I'll check out that site.

Usually cooking for a minimum of 5, but can easily have weekends where it would be 10-12+, though not all can put the meat away like my boys can.

Easy would be good, so a set it and forget it option would certainly be desirable, especially since most of the time I am swamped with kids activities, that I don't have the time or availability to monitor a very long cook closely, which has propbably been one of the reasons I've never seriously considered a smoker previously.

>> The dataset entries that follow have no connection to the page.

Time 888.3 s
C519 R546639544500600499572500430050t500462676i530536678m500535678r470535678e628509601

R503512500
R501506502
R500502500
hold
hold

Budget - not a huge budget, but willing to pay a bit more if it means a step up in quality/consistency. I'd say $500 or under is the higher range of what I would be able to allot at this time, if able to keep it a bit lower would be an easier sell.
https://www.masterbuilt.com/collections/smokers/products/gravity-series-560-digital-charcoal-grill-smoker
 

$500. Like a pellet grill but with charcoal. Co-worker loves his. 

 
Smoked chuck is my new favorite thing.

Seasoned and on the grill

3 Hours in

Finished product

Smoke @ 250 for 3 hours. Put in foil pan and add half beef broth / half banana pepper juice. Cover tightly with foil. Put in oven at 325 for 2 hours. Turn off oven and let rest for 2 hours. Remove fat, pull beef, strain liquid and put it in the fridge overnight. Remove layer of fat and add liquid back to beef.

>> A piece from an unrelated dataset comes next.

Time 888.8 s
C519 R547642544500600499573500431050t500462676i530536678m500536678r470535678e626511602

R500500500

Served it over cheese grits. Uh-mazing! 

 
Anyone have a recipe for a good Alabama White Sauce?
Still working it....but this is what we do now:

2 cups mayonnaise
1/2 cup apple cider vinegar
1/4 cup prepared extra-hot horseradish
2 tablespoons fresh lemon juice
1 1/2 teaspoons freshly ground black pepper
2 teaspoons prepared yellow mustard
1 teaspoon kosher salt
1/2 teaspoon cayenne pepper
1/4 teaspoon garlic powder

ETA:  This MIGHT be the one I searched for as a place to start....need to look to see if I have the changes somewhere.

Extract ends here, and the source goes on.